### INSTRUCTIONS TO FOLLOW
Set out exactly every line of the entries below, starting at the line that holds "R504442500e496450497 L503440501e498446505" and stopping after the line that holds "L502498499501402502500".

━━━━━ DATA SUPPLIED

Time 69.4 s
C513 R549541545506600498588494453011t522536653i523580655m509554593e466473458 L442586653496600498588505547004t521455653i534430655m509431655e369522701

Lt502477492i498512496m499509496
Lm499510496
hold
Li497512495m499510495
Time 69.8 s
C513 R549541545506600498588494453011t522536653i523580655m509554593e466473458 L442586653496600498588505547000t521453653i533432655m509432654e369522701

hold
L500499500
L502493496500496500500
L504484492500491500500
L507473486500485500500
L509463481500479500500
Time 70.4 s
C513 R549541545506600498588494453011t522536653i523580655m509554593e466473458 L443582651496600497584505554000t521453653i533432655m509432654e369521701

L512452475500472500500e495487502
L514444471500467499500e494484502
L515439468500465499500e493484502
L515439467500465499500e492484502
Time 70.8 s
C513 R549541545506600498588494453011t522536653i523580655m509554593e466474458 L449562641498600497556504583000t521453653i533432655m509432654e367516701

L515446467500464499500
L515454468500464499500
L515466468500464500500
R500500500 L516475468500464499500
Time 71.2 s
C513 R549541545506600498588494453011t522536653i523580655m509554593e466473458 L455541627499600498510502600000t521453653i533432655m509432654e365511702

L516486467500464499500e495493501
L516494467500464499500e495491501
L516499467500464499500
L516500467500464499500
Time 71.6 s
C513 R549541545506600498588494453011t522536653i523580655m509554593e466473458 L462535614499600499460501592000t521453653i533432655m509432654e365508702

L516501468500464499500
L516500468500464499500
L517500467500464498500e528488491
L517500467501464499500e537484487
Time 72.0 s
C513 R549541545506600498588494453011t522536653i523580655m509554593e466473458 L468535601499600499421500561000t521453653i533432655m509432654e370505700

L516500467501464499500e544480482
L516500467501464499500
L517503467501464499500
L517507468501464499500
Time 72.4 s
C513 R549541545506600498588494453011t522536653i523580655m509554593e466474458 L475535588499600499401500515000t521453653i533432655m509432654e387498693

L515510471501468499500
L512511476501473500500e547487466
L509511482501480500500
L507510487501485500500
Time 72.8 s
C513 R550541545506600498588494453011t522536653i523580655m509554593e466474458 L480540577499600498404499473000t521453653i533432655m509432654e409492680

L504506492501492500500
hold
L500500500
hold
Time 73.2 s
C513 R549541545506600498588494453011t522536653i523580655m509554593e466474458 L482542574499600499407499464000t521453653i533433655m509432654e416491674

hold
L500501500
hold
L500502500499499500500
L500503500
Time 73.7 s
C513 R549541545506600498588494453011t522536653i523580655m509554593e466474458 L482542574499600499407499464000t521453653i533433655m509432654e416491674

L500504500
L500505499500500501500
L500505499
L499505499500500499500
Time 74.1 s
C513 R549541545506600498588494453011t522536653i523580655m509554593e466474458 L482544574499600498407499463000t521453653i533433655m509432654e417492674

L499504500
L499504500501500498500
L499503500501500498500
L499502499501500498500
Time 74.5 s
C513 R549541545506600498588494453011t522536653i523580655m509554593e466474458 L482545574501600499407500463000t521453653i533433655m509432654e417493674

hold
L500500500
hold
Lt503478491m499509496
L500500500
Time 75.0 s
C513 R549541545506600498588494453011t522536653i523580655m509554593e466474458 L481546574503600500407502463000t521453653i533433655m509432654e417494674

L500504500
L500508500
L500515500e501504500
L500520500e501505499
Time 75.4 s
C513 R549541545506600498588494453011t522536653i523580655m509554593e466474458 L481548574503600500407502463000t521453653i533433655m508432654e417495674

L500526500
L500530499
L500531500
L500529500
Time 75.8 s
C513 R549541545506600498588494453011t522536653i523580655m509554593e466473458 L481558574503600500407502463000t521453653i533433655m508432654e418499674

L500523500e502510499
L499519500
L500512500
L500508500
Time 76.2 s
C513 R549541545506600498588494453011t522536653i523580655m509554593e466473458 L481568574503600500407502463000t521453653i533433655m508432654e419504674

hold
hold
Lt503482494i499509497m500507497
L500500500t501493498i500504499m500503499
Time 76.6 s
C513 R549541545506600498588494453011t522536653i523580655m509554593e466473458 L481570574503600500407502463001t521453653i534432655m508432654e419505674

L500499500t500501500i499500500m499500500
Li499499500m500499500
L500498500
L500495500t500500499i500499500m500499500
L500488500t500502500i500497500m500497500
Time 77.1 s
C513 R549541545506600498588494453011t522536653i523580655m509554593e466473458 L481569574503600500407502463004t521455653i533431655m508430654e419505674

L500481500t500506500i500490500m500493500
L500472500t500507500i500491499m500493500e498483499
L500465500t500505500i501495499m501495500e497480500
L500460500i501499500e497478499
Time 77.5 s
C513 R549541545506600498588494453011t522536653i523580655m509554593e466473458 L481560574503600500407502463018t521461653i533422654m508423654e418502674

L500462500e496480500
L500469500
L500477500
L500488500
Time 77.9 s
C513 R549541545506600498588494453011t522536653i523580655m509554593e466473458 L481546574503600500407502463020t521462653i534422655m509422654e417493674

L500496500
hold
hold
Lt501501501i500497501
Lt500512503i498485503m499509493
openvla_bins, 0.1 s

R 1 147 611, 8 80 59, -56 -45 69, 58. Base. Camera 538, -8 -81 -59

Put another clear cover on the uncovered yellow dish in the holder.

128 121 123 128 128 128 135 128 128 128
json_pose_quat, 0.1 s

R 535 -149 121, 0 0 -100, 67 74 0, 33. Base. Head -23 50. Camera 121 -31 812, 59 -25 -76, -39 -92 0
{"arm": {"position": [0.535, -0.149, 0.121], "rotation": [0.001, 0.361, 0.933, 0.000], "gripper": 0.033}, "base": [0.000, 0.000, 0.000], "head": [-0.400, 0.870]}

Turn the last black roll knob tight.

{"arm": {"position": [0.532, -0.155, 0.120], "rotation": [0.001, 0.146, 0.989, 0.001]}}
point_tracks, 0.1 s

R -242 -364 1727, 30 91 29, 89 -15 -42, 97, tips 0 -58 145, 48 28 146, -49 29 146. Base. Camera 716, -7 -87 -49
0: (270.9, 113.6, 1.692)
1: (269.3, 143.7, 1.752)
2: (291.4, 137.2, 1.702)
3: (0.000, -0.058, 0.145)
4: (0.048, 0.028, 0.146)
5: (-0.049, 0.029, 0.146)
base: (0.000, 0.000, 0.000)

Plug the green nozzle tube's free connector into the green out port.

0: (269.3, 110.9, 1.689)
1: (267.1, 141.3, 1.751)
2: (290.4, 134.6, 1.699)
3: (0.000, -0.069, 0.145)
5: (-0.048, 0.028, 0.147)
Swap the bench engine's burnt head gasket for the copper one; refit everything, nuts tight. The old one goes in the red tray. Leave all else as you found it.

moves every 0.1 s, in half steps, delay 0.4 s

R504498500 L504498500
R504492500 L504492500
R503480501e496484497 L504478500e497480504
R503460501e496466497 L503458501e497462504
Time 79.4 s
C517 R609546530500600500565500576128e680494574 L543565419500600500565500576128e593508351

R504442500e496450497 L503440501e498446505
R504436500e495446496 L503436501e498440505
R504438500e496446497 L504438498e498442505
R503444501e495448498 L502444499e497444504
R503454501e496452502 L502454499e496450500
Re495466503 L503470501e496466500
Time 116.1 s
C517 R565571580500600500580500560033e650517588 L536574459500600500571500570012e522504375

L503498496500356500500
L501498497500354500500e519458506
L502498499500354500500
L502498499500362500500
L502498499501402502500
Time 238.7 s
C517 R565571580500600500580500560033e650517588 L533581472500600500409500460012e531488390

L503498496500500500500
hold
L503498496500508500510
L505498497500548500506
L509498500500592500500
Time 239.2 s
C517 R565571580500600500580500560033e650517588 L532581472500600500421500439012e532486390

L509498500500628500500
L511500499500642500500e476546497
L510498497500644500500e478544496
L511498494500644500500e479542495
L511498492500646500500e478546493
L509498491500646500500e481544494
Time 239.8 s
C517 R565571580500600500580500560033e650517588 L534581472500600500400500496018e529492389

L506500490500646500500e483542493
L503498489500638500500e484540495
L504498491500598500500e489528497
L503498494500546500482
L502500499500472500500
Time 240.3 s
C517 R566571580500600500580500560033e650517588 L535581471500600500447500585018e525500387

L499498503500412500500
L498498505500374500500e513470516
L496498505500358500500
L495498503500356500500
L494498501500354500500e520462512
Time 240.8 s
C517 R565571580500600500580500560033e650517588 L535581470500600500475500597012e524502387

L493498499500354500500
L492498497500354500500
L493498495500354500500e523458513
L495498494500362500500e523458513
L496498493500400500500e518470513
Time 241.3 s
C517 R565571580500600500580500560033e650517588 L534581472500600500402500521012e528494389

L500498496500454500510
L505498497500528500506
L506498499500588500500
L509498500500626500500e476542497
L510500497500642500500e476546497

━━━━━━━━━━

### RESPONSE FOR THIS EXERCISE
R504442500e496450497 L503440501e498446505
R504436500e495446496 L503436501e498440505
R504438500e496446497 L504438498e498442505
R503444501e495448498 L502444499e497444504
R503454501e496452502 L502454499e496450500
Re495466503 L503470501e496466500
Time 116.1 s
C517 R565571580500600500580500560033e650517588 L536574459500600500571500570012e522504375

L503498496500356500500
L501498497500354500500e519458506
L502498499500354500500
L502498499500362500500
L502498499501402502500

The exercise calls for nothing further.